日本企業で問題化する「なんちゃってMBA」 毎年5000人が誕生!そのムダと弊害
企業に務める人なら、そうした「なんちゃってMBA」の弊害を理解している人も多いのではないか。経営の知識を体系的に学んだと思い込み、経営コンサルタント気取りの「フレームワーク」(経営分析ツール)を使い、表面的なデータ分析だけですべてわかったように勘違いし、「横文字」の経営コンセプトを連発する人。あなたの隣にもいないだろうか――。
経営に必要な知識を体系的に学べる――多くのビジネススクールがMBAの価値をそうアピールする。営業、経理、生産管理しか知らない、そんな狭い範囲での知識と経験だけでは、有能なマネジャー、辣腕経営者にはなれない。だから、若いときに経営に関する多面的な知識を体系的に学ぶことが大事だ、とあおるのだ。
経営を“切り刻んだ”講義で、本質が学べるのか
経営に関する知識を教えるためには、経営を分解する必要がある。経営戦略、マーケティング、ファイナンス、財務会計、組織、人事など、経営を“切り刻み”、専門の教員がその切り刻まれた科目を教える。しかし、切り刻めば刻むほど、経営そのものがみえなくなっていくのだ。

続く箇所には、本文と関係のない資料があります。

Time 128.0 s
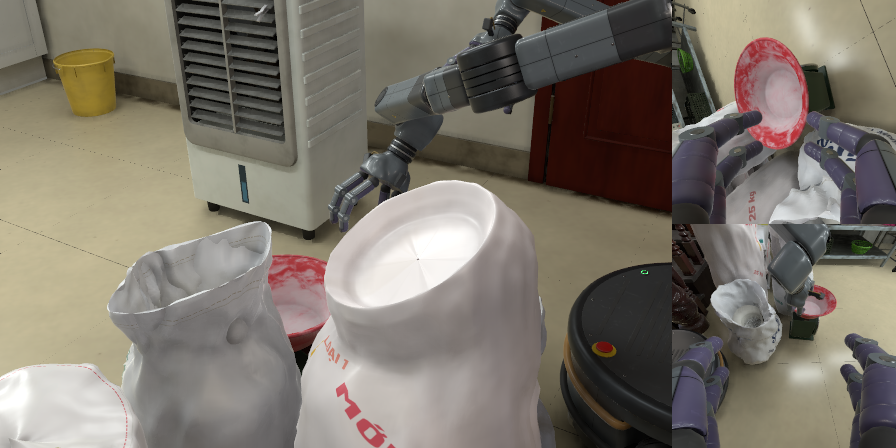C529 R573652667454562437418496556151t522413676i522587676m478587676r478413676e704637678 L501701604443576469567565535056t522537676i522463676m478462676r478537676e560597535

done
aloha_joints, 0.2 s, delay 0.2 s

知識を詰め込み、頭でっかちになった彼らのなかには、経営やビジネスが「解った」と勘違いする人も多い。WBSの遠藤ゼミの卒業生に、とても勉強熱心な学生がいた。誰よりも経営書やビジネス書を読み、知識は豊富だった。しかし、本から得た知識だけが独り歩きし、さも自分が考えたかのような「受け売り」の発言がゼミで目立つようになった。私は、彼に「今後、経営書やビジネス書は一切読むな!」と通告した。「自分の頭で考えねばダメだ」と伝えたかったのだ。
MBAを志向するような人は、企画や戦略という言葉に弱い傾向がある。若いときは経営企画部や事業戦略部のような、頭脳労働にみえる仕事に対するあこがれもあるだろう。しかし、企業の屋台骨はオペレーション、わかりやすく言えば「現場」だ。日々のルーチン業務を確実・効率的に遂行することで、企業は価値を創造している。
反復のようにみえるルーチン業務のなかで問題をみつけ、知恵を絞り、創意工夫しながら問題を解決する術を身につける。仕事の質にこだわり、「のめり込んで」いく地道な努力こそが、ビジネスパーソンとして力をつける絶好の場なのだ。そうした仕事の「本質」を、「なんちゃってMBA」が急増し、問題化しているいまこそ、思い出すべきではないだろうか。
私自身、BCG(ボストン コンサルティング グループ)に転職し、駆け出しのキャリアを歩み始めたころ、「どんなプロジェクトでもやります」と担当のオフィサーに伝えて徹底的に現場に「のめり込んだ」。その一年後、「最も活躍したコンサルタント」として表彰されたのだ。コンサルタントとしての「基礎」を、そうした現場を通じて手に入れたのである。